AGILE-ACCORD: a randomized, multicentre, seamless, adaptive phase I/II platform study to determine the optimal dose, safety and efficacy of multiple candidate agents for the treatment of COVID-19: a structured summary of a study protocol for a randomised platform trial
AGILE-ACCORD: a randomized, multicentre, seamless, adaptive phase I/II platform study to determine the optimal dose, safety and efficacy of multiple candidate agents for the treatment of COVID-19: a structured summary of a study protocol for a randomised platform trial

Objectives: phase I - To determine the optimal dose of each candidate (or combination of candidates) entered into the platform. Phase II - To determine the efficacy and safety of each candidate entered into the platform, compared to the current Standard of Care (SoC), and recommend whether it should be evaluated further in a later phase II & III platforms.

Trial design: AGILE-ACCORD is a Bayesian multicentre, multi-arm, multi-dose, multi-stage open-label, adaptive, seamless phase I/II randomised platform trial to determine the optimal dose, activity and safety of multiple candidate agents for the treatment of COVID-19. Designed as a master protocol with each candidate being evaluated within its own sub-protocol (Candidate Specific Trial (CST) protocol), randomising between candidate and SoC with 2:1 allocation in favour of the candidate (N.B the first candidate has gone through regulatory approval and is expected to open to recruitment early summer 2020). Each dose will be assessed for safety sequentially in cohorts of 6 patients. Once a phase II dose has been identified we will assess efficacy by seamlessly expanding into a larger cohort.

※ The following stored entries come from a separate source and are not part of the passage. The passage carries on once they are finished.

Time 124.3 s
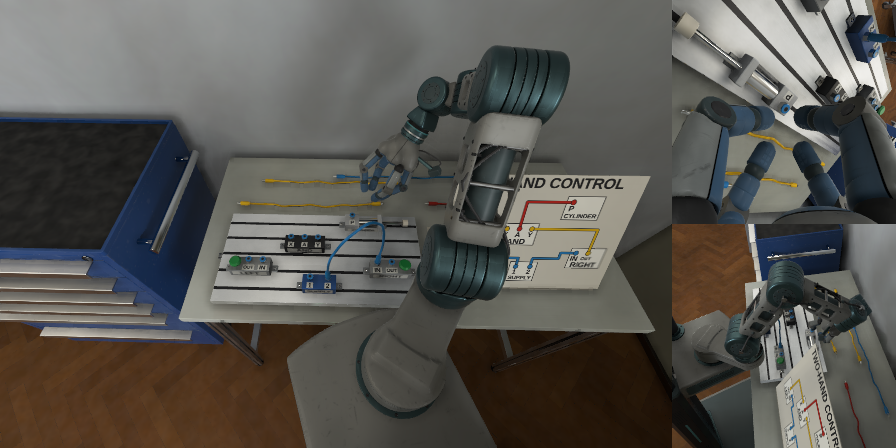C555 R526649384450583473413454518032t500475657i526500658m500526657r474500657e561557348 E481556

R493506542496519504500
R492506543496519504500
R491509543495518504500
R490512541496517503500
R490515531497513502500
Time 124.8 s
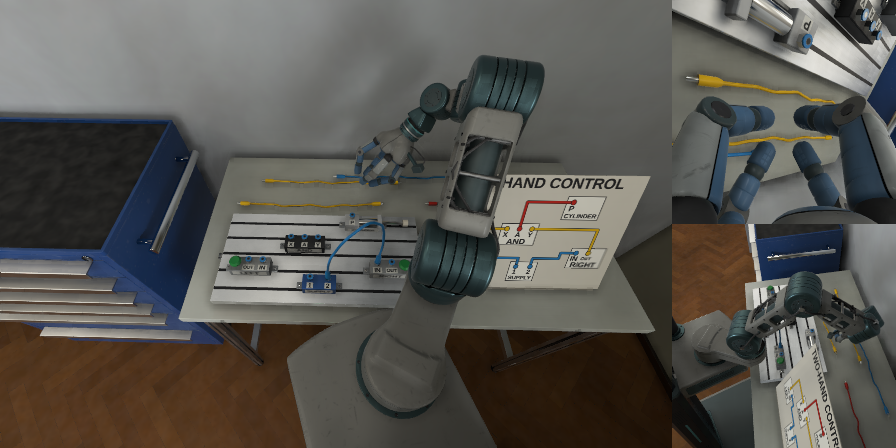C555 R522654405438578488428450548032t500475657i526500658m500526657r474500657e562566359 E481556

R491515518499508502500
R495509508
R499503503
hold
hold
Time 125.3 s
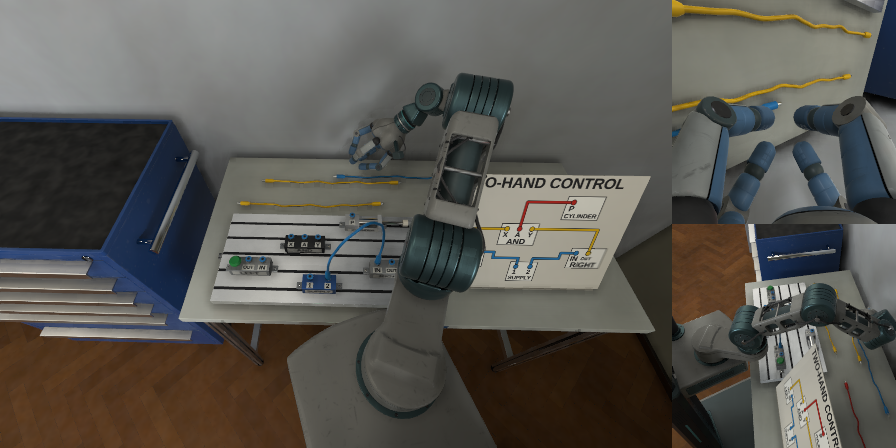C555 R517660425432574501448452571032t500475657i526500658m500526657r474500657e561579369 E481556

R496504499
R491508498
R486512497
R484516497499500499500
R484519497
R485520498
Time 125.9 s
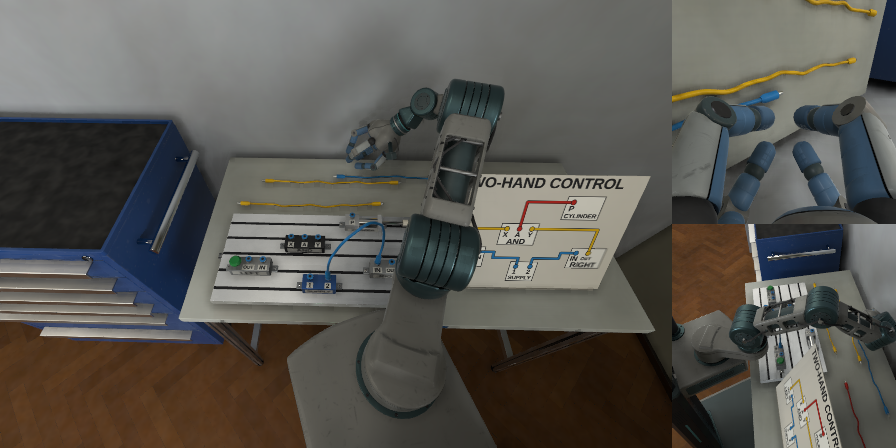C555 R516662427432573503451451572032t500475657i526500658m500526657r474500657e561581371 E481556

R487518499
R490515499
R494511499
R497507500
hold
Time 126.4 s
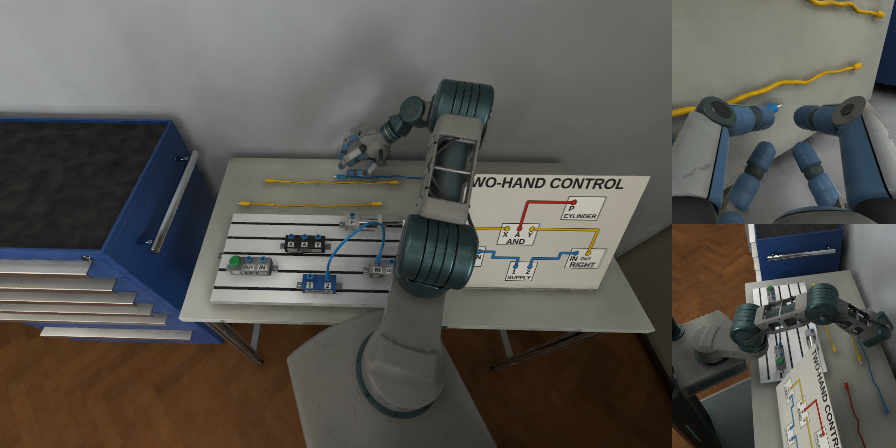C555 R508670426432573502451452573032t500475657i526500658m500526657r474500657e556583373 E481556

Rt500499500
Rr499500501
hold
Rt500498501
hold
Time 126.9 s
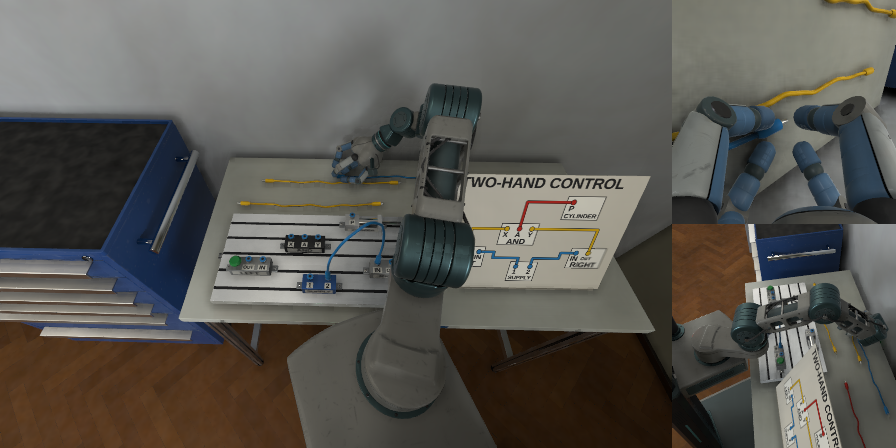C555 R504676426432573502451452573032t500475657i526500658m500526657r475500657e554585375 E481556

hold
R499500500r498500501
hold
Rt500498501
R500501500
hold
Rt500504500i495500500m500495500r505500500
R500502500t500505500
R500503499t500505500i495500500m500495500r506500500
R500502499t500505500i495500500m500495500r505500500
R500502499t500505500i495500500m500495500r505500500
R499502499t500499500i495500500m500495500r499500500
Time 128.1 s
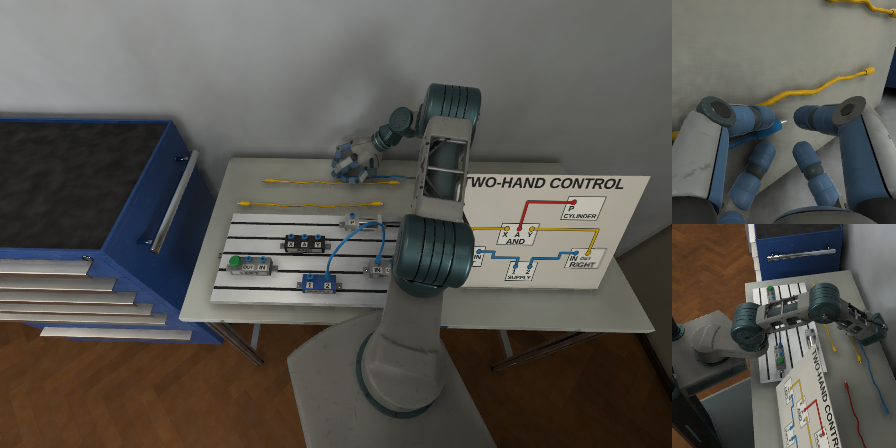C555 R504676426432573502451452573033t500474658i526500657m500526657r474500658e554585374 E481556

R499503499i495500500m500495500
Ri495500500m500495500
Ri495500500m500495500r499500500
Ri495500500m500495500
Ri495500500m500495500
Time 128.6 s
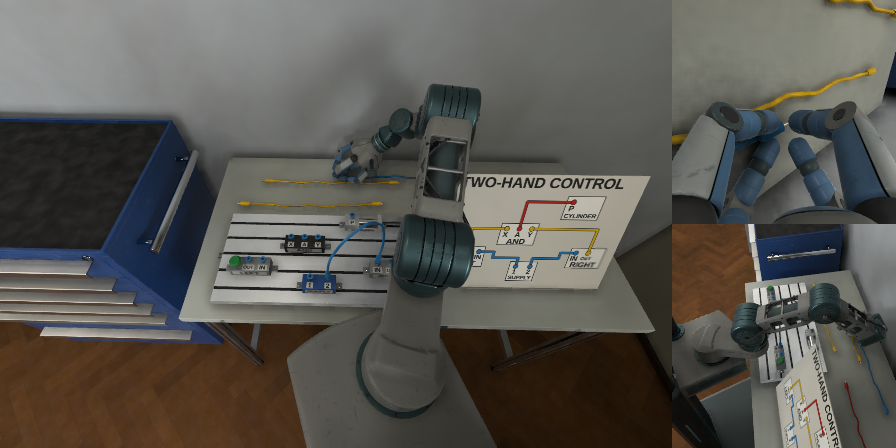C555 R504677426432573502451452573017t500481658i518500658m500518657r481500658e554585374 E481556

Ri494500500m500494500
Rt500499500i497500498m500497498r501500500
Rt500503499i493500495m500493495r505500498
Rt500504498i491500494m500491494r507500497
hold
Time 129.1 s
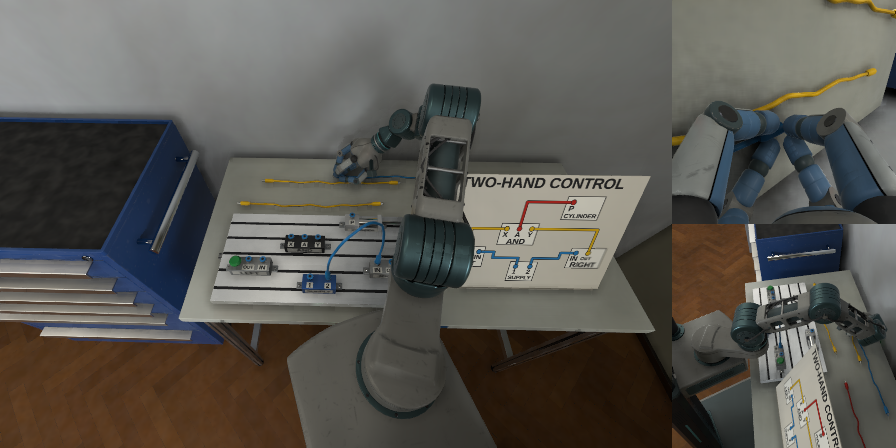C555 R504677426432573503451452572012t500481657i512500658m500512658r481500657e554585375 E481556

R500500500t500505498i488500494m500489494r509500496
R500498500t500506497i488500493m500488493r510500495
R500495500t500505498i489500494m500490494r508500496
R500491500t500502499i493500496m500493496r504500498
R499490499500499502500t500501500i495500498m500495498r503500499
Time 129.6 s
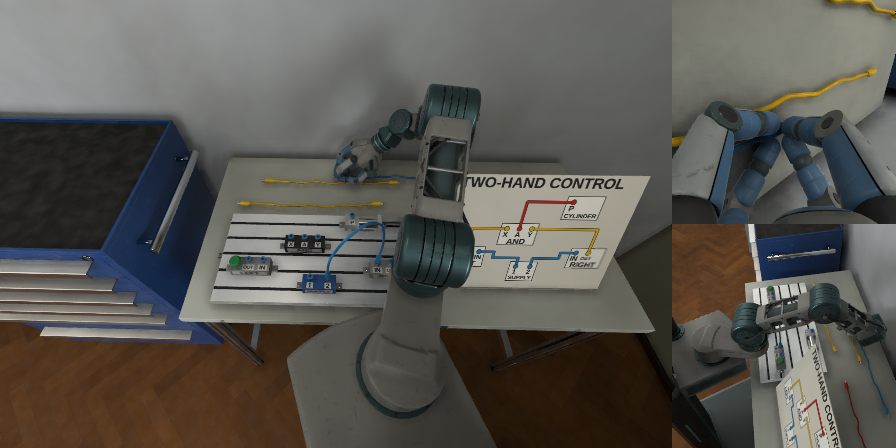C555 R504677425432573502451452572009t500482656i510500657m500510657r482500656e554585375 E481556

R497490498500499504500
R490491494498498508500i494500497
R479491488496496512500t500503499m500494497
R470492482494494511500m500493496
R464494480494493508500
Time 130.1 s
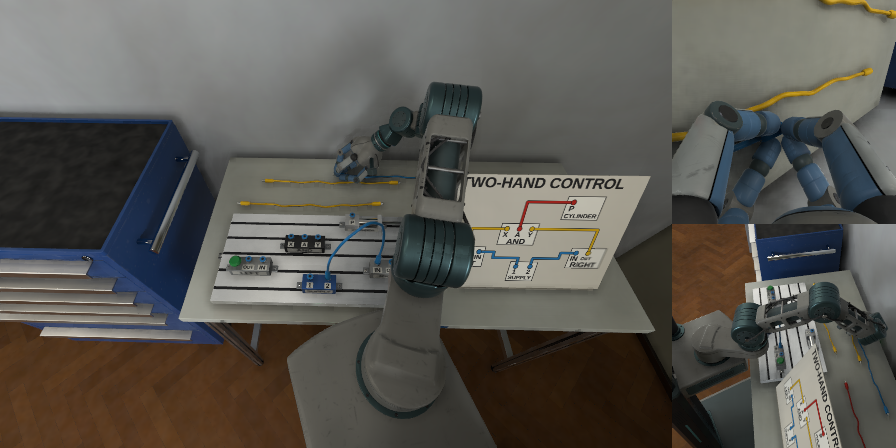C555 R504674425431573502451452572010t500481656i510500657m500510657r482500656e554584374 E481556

Participants: patient populations can vary between CSTs, but the main eligibility criteria include adult patients (≥18 years) who have laboratory-confirmed infection with severe acute respiratory syndrome coronavirus 2 (SARS-CoV-2). We will include both severe and mild-moderate patients defined as follows: Group A (severe disease) - patients with WHO Working Group on the Clinical Characteristics of COVID-19 infection 9-point ordinal scale of Grades 4 (hospitalised, oxygen by mask or nasal prongs), 5 (hospitalised, non-invasive ventilation or high flow oxygen), 6 (hospitalised, intubation and mechanical ventilation) or 7 (hospitalised, ventilation and additional organ support); Group B (mild-moderate disease) - ambulant or hospitalised patients with peripheral capillary oxygen saturation (SpO2) >94% RA. If any CSTs are included in the community setting, the CST protocol will clarify whether patients with suspected SARS-CoV-2 infection are also eligible. Participants will be recruited from England, North Ireland, Wales and Scotland.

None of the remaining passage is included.